Step 1: Instead of citing the kernel-of-a-linear-map fact, test each set directly against the three subspace axioms: contains 0, closed under addition, closed under scalar multiplication.
Step 2: $W_1$: the zero polynomial gives $0(1/2) = 0$, a rational number, so $0 \notin W_1$. Since every subspace must contain $0$, $W_1$ fails immediately.
Step 3: $W_2$: take $p(x) = 1$ and $q(x) = 2x$; both satisfy $p(1/2)=1$ and $q(1/2)=1$, so $p,q \in W_2$. But $(p+q)(1/2) = 1+1 = 2 \neq 1$, so $p+q \notin W_2$, meaning closure under addition fails. $W_2$ is not a subspace.
Step 4: $W_3$: let $p,q \in W_3$, so $p(1/2)=p(1)$ and $q(1/2)=q(1)$, and let $c$ be any scalar.
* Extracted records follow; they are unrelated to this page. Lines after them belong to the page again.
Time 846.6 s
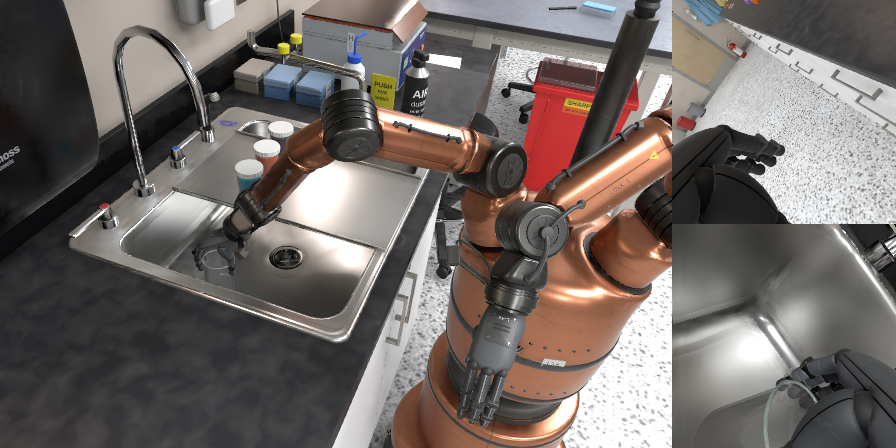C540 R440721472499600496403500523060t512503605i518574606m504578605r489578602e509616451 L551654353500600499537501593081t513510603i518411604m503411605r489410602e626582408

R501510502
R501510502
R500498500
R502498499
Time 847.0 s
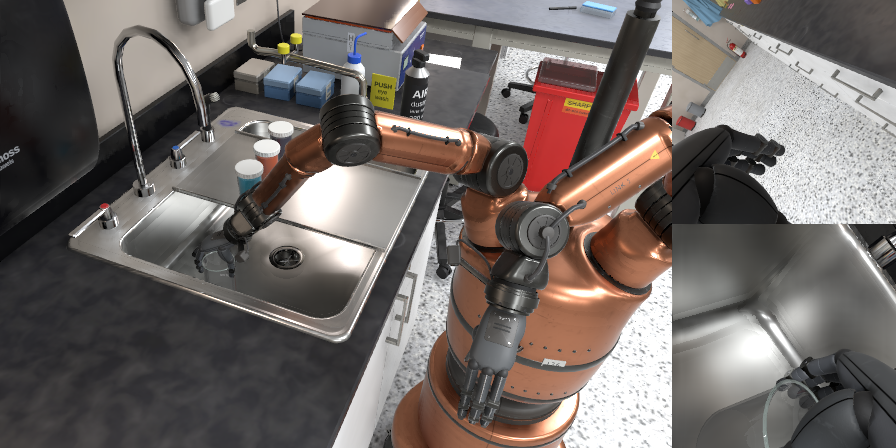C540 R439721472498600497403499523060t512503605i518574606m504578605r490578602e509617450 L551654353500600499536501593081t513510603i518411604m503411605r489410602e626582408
Writing $s=p+q$ and $t=cp$: \[s(1/2) = p(1/2)+q(1/2) = p(1)+q(1) = s(1), \qquad t(1/2) = c\,p(1/2) = c\,p(1) = t(1)\] so $s,t \in W_3$. The zero polynomial trivially satisfies $0(1/2)=0=0(1)$, so $0 \in W_3$. All three axioms hold, so $W_3$ is a subspace.
Step 5: $W_4$: take $p(x) = x$, so $p'(x) = 1$ everywhere, giving $p'(1/2) = 1$, so $p \in W_4$. But $p+p = 2x$ has derivative $2$, so $(p+p)'(1/2) = 2 \neq 1$, meaning $p+p \notin W_4$. Closure under addition fails, so $W_4$ is not a subspace.
Step 6: Direct verification confirms only $W_3$ is a subspace. \[\boxed{W_3 = \{p \in V : p(1/2) = p(1)\}}\]